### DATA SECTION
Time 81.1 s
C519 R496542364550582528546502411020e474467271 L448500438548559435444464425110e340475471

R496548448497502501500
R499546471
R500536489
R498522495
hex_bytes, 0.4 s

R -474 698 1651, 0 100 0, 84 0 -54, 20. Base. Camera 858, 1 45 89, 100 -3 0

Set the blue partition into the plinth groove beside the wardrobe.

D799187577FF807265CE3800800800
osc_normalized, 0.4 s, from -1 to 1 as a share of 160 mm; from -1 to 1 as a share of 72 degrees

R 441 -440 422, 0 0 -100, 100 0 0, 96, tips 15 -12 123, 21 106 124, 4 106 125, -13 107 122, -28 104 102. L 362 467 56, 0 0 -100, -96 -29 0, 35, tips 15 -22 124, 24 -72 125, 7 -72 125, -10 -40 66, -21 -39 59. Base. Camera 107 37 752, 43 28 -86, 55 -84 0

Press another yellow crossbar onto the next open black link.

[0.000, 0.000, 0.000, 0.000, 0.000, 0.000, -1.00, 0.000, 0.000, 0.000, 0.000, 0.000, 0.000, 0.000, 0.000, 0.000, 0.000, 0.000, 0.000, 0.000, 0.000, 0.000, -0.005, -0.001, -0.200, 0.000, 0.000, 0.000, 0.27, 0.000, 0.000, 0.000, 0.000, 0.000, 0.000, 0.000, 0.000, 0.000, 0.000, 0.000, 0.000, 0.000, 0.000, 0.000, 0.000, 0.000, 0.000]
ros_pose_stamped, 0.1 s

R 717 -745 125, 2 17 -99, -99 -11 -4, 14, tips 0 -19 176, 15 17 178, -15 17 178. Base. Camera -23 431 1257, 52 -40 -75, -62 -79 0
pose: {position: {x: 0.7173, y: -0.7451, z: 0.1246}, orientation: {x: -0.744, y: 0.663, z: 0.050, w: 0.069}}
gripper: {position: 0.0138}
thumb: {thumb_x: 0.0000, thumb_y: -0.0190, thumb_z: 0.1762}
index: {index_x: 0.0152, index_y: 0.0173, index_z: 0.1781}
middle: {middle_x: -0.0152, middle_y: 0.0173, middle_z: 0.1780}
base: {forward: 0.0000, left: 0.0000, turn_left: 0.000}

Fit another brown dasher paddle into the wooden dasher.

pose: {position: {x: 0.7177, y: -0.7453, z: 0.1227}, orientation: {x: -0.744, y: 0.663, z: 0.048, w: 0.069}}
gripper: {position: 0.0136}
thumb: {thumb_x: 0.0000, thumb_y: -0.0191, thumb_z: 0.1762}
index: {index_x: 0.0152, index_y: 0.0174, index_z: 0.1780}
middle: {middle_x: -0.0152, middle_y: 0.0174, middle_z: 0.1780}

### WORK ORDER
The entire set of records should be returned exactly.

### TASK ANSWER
Time 81.1 s
C519 R496542364550582528546502411020e474467271 L448500438548559435444464425110e340475471

R496548448497502501500
R499546471
R500536489
R498522495
hex_bytes, 0.4 s

R -474 698 1651, 0 100 0, 84 0 -54, 20. Base. Camera 858, 1 45 89, 100 -3 0

Set the blue partition into the plinth groove beside the wardrobe.

D799187577FF807265CE3800800800
osc_normalized, 0.4 s, from -1 to 1 as a share of 160 mm; from -1 to 1 as a share of 72 degrees

R 441 -440 422, 0 0 -100, 100 0 0, 96, tips 15 -12 123, 21 106 124, 4 106 125, -13 107 122, -28 104 102. L 362 467 56, 0 0 -100, -96 -29 0, 35, tips 15 -22 124, 24 -72 125, 7 -72 125, -10 -40 66, -21 -39 59. Base. Camera 107 37 752, 43 28 -86, 55 -84 0

Press another yellow crossbar onto the next open black link.

[0.000, 0.000, 0.000, 0.000, 0.000, 0.000, -1.00, 0.000, 0.000, 0.000, 0.000, 0.000, 0.000, 0.000, 0.000, 0.000, 0.000, 0.000, 0.000, 0.000, 0.000, 0.000, -0.005, -0.001, -0.200, 0.000, 0.000, 0.000, 0.27, 0.000, 0.000, 0.000, 0.000, 0.000, 0.000, 0.000, 0.000, 0.000, 0.000, 0.000, 0.000, 0.000, 0.000, 0.000, 0.000, 0.000, 0.000]
ros_pose_stamped, 0.1 s

R 717 -745 125, 2 17 -99, -99 -11 -4, 14, tips 0 -19 176, 15 17 178, -15 17 178. Base. Camera -23 431 1257, 52 -40 -75, -62 -79 0
pose: {position: {x: 0.7173, y: -0.7451, z: 0.1246}, orientation: {x: -0.744, y: 0.663, z: 0.050, w: 0.069}}
gripper: {position: 0.0138}
thumb: {thumb_x: 0.0000, thumb_y: -0.0190, thumb_z: 0.1762}
index: {index_x: 0.0152, index_y: 0.0173, index_z: 0.1781}
middle: {middle_x: -0.0152, middle_y: 0.0173, middle_z: 0.1780}
base: {forward: 0.0000, left: 0.0000, turn_left: 0.000}

Fit another brown dasher paddle into the wooden dasher.

pose: {position: {x: 0.7177, y: -0.7453, z: 0.1227}, orientation: {x: -0.744, y: 0.663, z: 0.048, w: 0.069}}
gripper: {position: 0.0136}
thumb: {thumb_x: 0.0000, thumb_y: -0.0191, thumb_z: 0.1762}
index: {index_x: 0.0152, index_y: 0.0174, index_z: 0.1780}
middle: {middle_x: -0.0152, middle_y: 0.0174, middle_z: 0.1780}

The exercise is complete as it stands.